Jakarta, Gatra.com - Pengadilan Tata Usaha Negara (PTUN) Jakarta akan kebali menggelar sidang perkara gugatan atas Surat Presiden (Supres) Joko Widodo (Jokowi) tentang Omnibus Law RUU Cipta Kerja pada Selasa 25 Agustus atau pekan depan.
PTUN Jakarta menetapkan sidang dilanjutkan pada Selasa mendatang setelah pada sidang Selasa (18/8), hanya memeriksa satu orang saksi fakta yang diajukan YLBHI, Konsorsium Pembaruan Agraria (KPA), Konfederasi Persatuan Buruh Indonesia (KASBI), dan Merah Johansyah selaku penggugat.
Pada persidangan kemarin, penggugat menghadirkan satu orang saksi fakta yakni Ketua Umum (Ketum) Konfederasi Kongres Aliansi Serikat Buruh Indonesia (Kasbi), Nining Elitos. Adapun total saksi fakta yang diajukan rencananya sebanyak 4 orang.
Majelis hakim menetapkan agar hasil sidang tidak bisa dipublikasikan karena saksi fakta belum semuanya didengarkan keterangannya di persidangan.

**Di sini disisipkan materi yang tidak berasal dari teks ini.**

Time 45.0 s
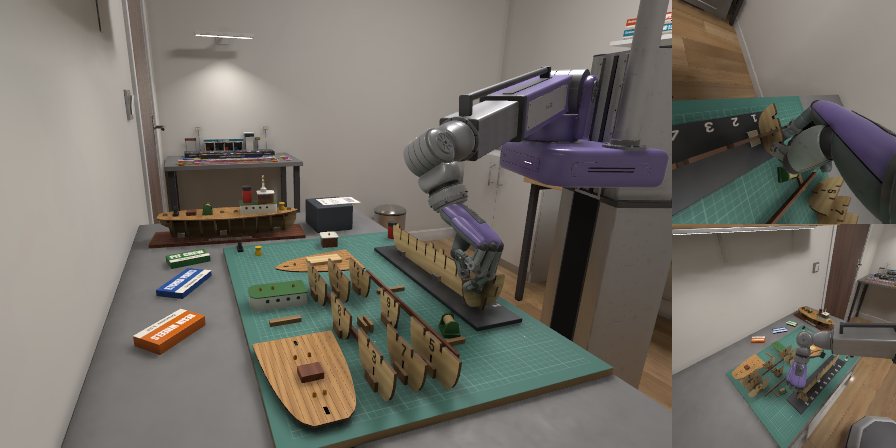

Ini agar para saksi tidak saling mengetahui keterangan saksi lain.
Perkara ini bergulir di PTUN Jakarta setelah para penggugat mendaftarkan permohonan dengan Nomor 97/G/2020/PTUN. JKT. Sidang perdana digelar pada Selasa (18/8).
Direktur YLBHI, Asfinawati, kepada wartawan menyampaikan, pihaknya menilai bahwa terjadi pelanggaran prosedur dan substansi dalam penyusunan RUU Cipta Kerja yang dilakukan pemerintah.
Secara prosedur, pemerintah tidak terbuka dan tidak melibatkan masyarakat dalam penyusunan RUU Cipta Kerja ini. Kemudian, mengabaikan prinsip yang diatur dalam UU Nomor 12 Tahun 2011 tentan Pembentukan Peraturan Perundang-Undangan.
Para penggugat menilai bahwa keterlibatan para pengusaha sangat besar dalam penyusunan RUU Cipta Kerja ini. Atas dasar itu, para pemohon seperti dalam laman sipp.ptun.jakarta.go.id, meminta majelis hakim mengabulkan gugatan untuk seluruhnya.
Kemudian, menyatakan batal atau tidak sah surat presiden Republik Indonesia kepada Ketua DPR RI yang disampaikan pada 12 Februari 2020 perihal penyerahan kewenangan pembahasan Rancangan Undang-Undang Cipta Kerja kepada Dewan Perwakilan Rakyat Indonesia yang disertai dengan penunjukan Menteri Koordinator Perekonomian Airlangga Hartarto sebagai wakil pemerintah dalam pembahasan RUU tersebut.
Selanjutnya, mewajibkan tergugat untuk mencabut Keputusan Tata Usaha Negara berupa Surat Presiden Republik Indonesia kepada Ketua Dewan Perwakilan Rakyat Republik Indonesia yang disampaikan pada 12 Februari 2020 tersebut.
"Menghukum para tergugat untuk membayar biaya yang timbul dalam perkara ini," demikian permohonan para pemohon di laman tersebut.